The venue includes 3 cinema rooms (to seat 850, 500 and 100), exhibition halls, a café, accommodation and space for artists. Visibility and access to the site are provided thanks to major work in reception areas and opening up the space beneath the cantilever of the large room, as well as the elevation of the stage tower for the artists’ accommodation.

Restructuring the Palais Guimet and building at Maison de la Danse in Lyon.

After many trips to the East, the industrialist Emile Guimet decided to create the Palais Guimet, a sort of museum of Asiatic religions, in 1879. Since it was created, the Palais has seen successive, atypical and prestigious programmes which have made it the epitome of the architecture which is now to be restored. In this case, we are talking about reinventing the heritage of a bygone age by revealing the treasures of a heritage which has become lost in the mists of time, seeking to create a contemporary cultural facility resolutely visible from the city.

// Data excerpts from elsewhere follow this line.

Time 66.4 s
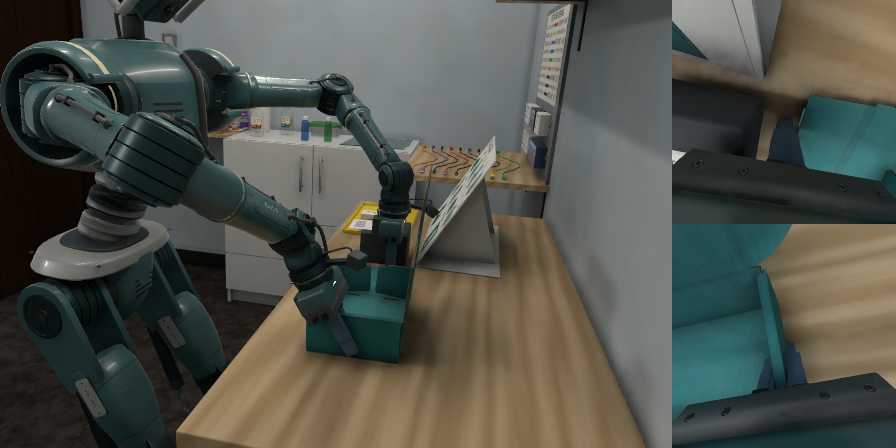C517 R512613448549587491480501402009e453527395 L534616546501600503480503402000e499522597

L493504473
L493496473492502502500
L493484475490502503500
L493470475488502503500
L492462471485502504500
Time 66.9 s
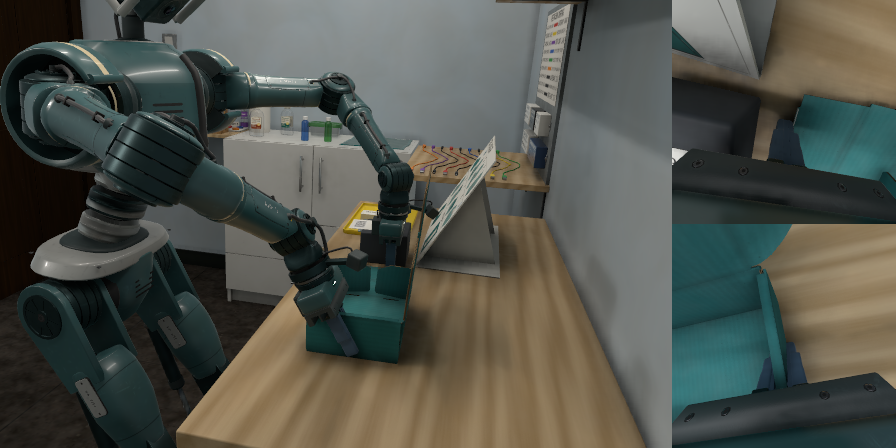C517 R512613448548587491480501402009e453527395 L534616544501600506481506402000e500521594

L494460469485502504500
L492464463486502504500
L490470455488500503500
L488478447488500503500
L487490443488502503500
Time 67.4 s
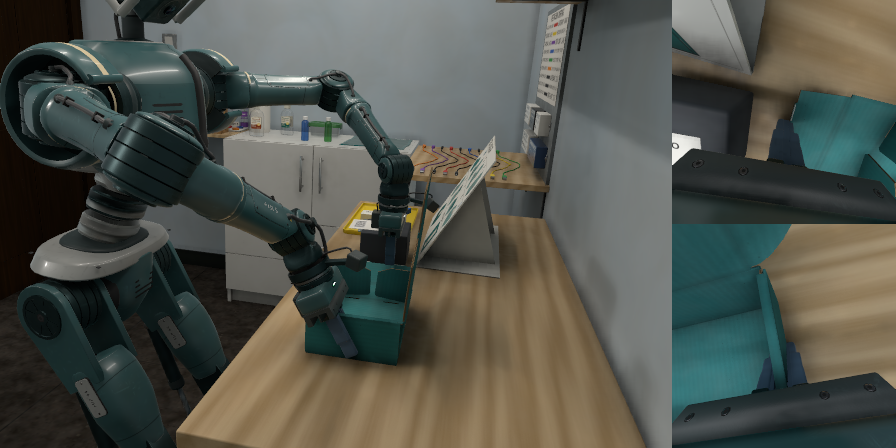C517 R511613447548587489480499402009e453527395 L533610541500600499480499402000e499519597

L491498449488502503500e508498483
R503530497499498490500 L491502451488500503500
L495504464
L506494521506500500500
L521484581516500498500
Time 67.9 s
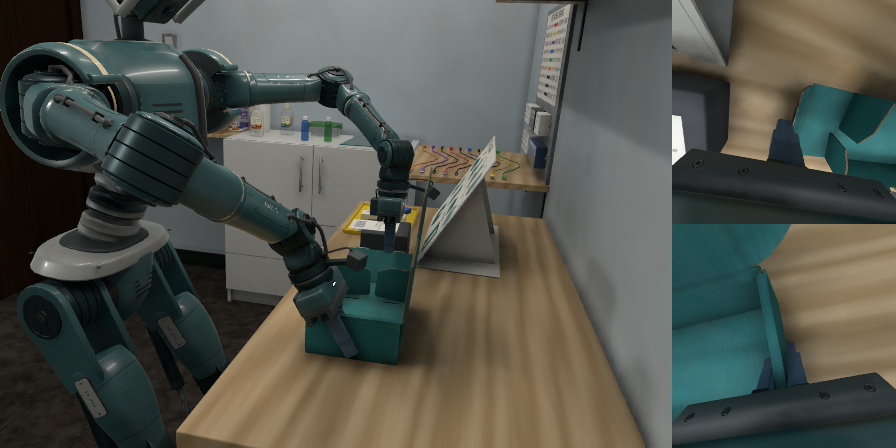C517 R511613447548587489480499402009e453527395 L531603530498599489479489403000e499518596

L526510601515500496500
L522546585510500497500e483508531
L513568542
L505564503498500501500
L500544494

Cohabitation between the existing archaeology museum and the new programme defined by the Maison de la Danse results in gatherings spatially rewritten through the architectural work of those who pass through. The existing Rotunda is being scooped out, transforming it into a splendid meeting place by virtue of zenithal light and the presence of two-way circular traffic. The cinema room, triple-height and situated in the heart of the building, plays with the levels using the route taken by the balcony and staircases. Thus, the architecture incites “being seen without being seen”. The extension accentuates this feeling and subtly plays with the materiality of striated and transparent glass. It houses the staircase and the contemporary triangular stone of the Guimet edifice and thus creates a “theatre of shade and lights” as users circulate.

Transforming and extending the Theo Argence theatre in Lyon.

The project aims to provide comfort both for artists – through dressing rooms and the quality of the two rooms as space for games, acoustics and a stage design tool – and players in theatre life, from the usherette to the director, not to mention technicians, and finally the public, newcomers and long-established enthusiasts alike.

Like any city theatre, the renovation project will focus on three areas. Firstly, the view of the floor is being transformed to bring it into line with the large space overlooking place Ferdinand Buisson. The second aspect is something that some might define as the body of the theatre, transforming the stage and reworking access in the two large rooms, but especially extending the back in order to set the scene at city level. By playing with the transparent and opalescent glazing of the rear façade, overhanging the front façade, the theatre’s interior light thus shines like a city street lamp. Finally, reorganising administrative departments, technical facilities and dressing rooms, placed either side of the large room, will make theatre life visible from the city.